Research presented at the recent European Congress of Clinical Microbiology and Infectious Diseases (ECCMID) demonstrated that resistance to carbapenem (and other) antibiotics can be studied using a laboratory antibiotic resistance model that accurately simulates conditions in the large intestine.The research was led by Professor Mark Wilcox, Head of Microbiology and Academic Lead of Pathology at the Leeds Teaching Hospitals (LTHT) who explained that the model shows that rapid transfer of genes that code for the enzymes responsible for carbapenem resistance can occur. A similar model has been used in Leeds for the past 15 years to predict the risk of Clostridium difficile infection (CDI) and the effectiveness of new treatment options, resulting in some 30 publications to date.
The study showed that resistance levels in the pathogens most commonly associated with healthcare associated infections (Enterobacteriaceae and Pseudomonas aeruginosa) is higher in the ICU setting than in non-ICU settings – a concern for hospital managers and clinicians because ICU patients are typically more severely ill, more likely to have poor outcomes, and are more costly to manage. ‘The new antibiotic resistance gut model offers the opportunity to better understand which conditions (e.g. particular antibiotics) are more likely to be associated with the emergence and spread of carbapenem resistance,’ added Wilcox, who is the Lead on Clostridium difficile for Public Health England (PHE). ‘Also, it’s possible using this approach to determine whether antibiotics under development - including for the treatment of carbapenem resistant infections - are associated with a low or high chance of emergence of resistance.’
Carbapenems are antibiotics used to treat infections known or suspected to be caused by multidrug-resistant (MDR) bacteria and primarily on hospital patients. The issue of nosocomial antibiotic resistance is of a major concern globally. ‘This is an extremely serious threat, given the lack of suitable alternative treatment options and rapid spread of resistance in some settings,’ he pointed out. In separate research, an international consensus report highlighting the need for improved management of Clostridium difficile infection (CDI) in inflammatory bowel disease (IBD) patients (authored by Wilcox) was presented at ECCMID. ‘The international consensus report highlights that more information is needed to optimise the diagnosis and treatment of CDI in patients with IBD,’ he said. ‘We know that CDI has important consequences for patients and healthcare systems, including excess morbidity, mortality and length of hospitalisation. These consequences are most pronounced in vulnerable patients, including those with inflammatory bowel disease.’

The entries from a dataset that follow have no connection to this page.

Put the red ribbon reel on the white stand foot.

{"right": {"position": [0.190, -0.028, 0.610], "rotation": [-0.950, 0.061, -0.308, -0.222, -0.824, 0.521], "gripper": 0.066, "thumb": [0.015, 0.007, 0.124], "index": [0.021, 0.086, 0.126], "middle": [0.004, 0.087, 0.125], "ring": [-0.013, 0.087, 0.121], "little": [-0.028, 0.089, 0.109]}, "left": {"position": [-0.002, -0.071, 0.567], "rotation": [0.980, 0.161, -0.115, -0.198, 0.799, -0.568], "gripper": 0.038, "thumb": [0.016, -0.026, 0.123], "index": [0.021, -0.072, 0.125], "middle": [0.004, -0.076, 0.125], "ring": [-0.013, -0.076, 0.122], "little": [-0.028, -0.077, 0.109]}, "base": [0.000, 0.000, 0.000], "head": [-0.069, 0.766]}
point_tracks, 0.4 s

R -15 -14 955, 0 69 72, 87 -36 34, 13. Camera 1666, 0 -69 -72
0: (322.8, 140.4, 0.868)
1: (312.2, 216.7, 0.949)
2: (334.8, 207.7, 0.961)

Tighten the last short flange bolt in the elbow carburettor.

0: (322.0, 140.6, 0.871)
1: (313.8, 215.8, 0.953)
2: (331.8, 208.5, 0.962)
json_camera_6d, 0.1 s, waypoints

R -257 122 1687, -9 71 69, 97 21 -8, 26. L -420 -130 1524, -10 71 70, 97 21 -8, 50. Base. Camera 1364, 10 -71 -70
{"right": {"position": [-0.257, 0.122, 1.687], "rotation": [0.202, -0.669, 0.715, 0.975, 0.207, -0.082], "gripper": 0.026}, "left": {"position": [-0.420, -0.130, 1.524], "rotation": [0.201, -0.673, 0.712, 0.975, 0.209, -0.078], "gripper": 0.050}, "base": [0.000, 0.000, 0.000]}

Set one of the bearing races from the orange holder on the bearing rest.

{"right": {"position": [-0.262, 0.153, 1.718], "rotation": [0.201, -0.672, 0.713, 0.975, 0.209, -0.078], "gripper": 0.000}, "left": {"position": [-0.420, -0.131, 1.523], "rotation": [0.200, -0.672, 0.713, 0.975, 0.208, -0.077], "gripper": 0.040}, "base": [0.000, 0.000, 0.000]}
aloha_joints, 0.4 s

Mark Wilcox is a Consultant Microbiologist, Head of Microbiology and Academic Lead of Pathology at the Leeds Teaching Hospitals (LTHT), Professor of Medical Microbiology at the University of Leeds (Leeds Institute of Molecular Medicine), and the Lead on Clostridium difficile for Public Health England (PHE). He is also Deputy Chair of the UK Department of Health’s Antimicrobial Resistance and Healthcare Associated Infection (ARHAI) Committee and an advisor to the Department of Health in England on healthcare associated infections (HCAIs). Additional roles include being a member of UK, European and USA working groups on CDI. His research focuses on HCAI, in particular CDI, staphylococcal infection, and the clinical development of new antimicrobial agents.